Thursday, June 25, 2020

Guest TigerBlog - Big Green Alert Talks Pete Carril

TigerBlog is always interested in what others have to say about pretty much any issue related to Princeton Athletics. The Guest TigerBlogs are always entertaining, and TB loves to see the perspectives of those who want the floor.

Today's guest entry comes from Bruce Wood, whom you would know as the Big Green Alert guy. Bruce has covered Dartmouth athletics since before TB first came to Princeton, and the two have developed a good friendship over the years. There have been a lot of games they've both covered, both in Princeton and Hanover.

Today's guest entry belongs to Bruce:

The recent TigerBlog column about Pete Carril’s most memorable quotes got me thinking about both the first time I saw the great man on the sidelines and the last.

The first was as a fan on March 13, 1976, when I traveled from New Jersey to Providence, R.I., with a car full of friends to watch the Tigers take on Phil Sellers and the undefeated Scarlet Knights in the first round of the NCAA men’s basketball tournament. My buddies were all relieved when Rutgers escaped with a 54-53 win over Armond Hill, Frank Sowinski and Barnes Hauptfuhrer. Me? I kept it to myself on the long drive back home but I was a disappointed Princeton fan after the front end of a one-and-one that might have given the Tigers the win rimmed out with four seconds remaining.

Pete and I would chat briefly about that game two decades later.

As the beat writer covering Dartmouth sports for the Valley News I was on press row at Jadwin Gym on Feb. 23, 1996 for what would be the final Princeton-Dartmouth game of Carril’s storied career. With players like Sea Lonergan, Brian Gilpin and Kenny Mitchell, this was one of the best Big Green teams I would write about, but once again on this Friday night it was simply no match for the NCAA-bound Tigers led by Steve Goodrich, Sydney Johnson, Gabe Lewullis and Mitch Henderson.
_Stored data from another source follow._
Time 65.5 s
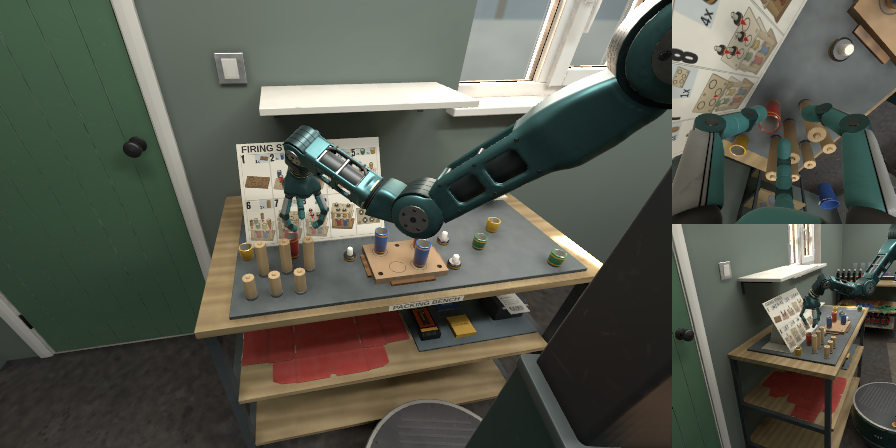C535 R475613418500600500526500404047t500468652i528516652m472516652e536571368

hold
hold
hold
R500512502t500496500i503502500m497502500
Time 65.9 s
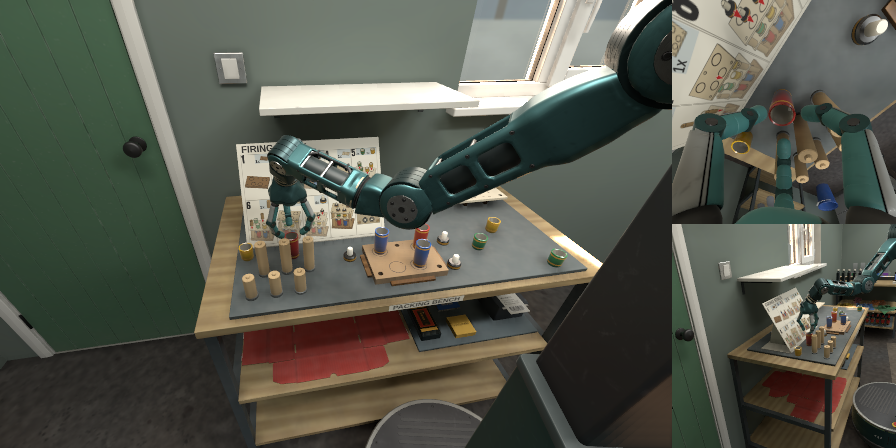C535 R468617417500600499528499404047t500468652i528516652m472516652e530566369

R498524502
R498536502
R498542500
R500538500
I remember like it was yesterday the tremendous difficulty Dartmouth had putting the ball in the basket that night and giddy Princeton fans chanting as halftime approached, “No double figures. No double figures.”
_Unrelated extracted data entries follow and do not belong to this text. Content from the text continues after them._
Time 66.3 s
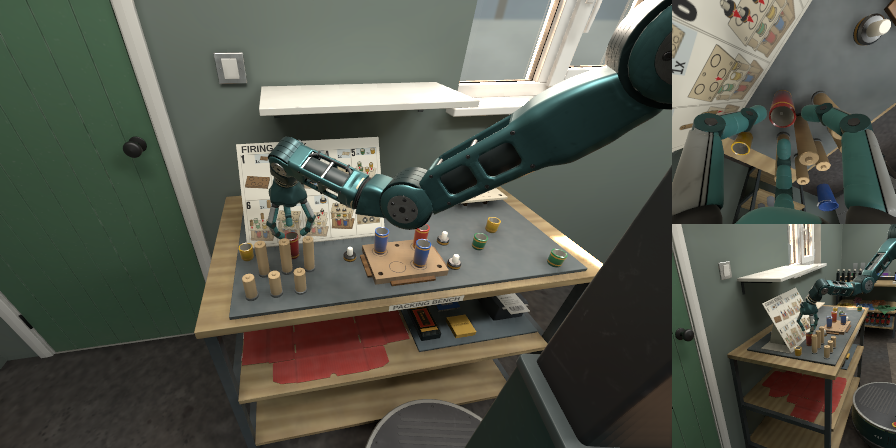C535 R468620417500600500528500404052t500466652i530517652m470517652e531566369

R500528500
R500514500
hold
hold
Dartmouth escaped that ignominious fate to close out the half with 16 points but never challenged in a 65-39 loss.

After getting lost briefly in the bowels of Jadwin Gym after the game I made it to the press room and asked Carril about shutting down a usually potent Dartmouth offense. He wasted no words explaining what we had all just seen. “They have defendable players,” the old coach said, “and we defended them.”

I was on deadline and unlike TigerBlog I’ve never been a fast writer. But while I needed to grab a desk and get to work on my story that would have to wait. I had always regretted as a grad student in journalism at Penn State not standing and applauding after the final class with the best professor I ever had, who was retiring that spring. While I wasn’t about to publicly clap for Carril, who I knew was approaching the end of a long road, I wanted to tell him quietly and privately how much I appreciated everything he had taught us about the right way to play basketball.

So I pulled him aside and thanked him the way I wished I had that journalism professor years earlier.

Before I ducked out of the room I told Pete that I was at the 1976 Princeton-Rutgers tournament game and given how the bracket broke I’ve always believed his team would have taken the Scarlet Knight’s path all the way to the Final Four that year.

Carril sighed and said, “I’ve always thought so, too.”

Not a classic Carrilism, but one I’ll never forget.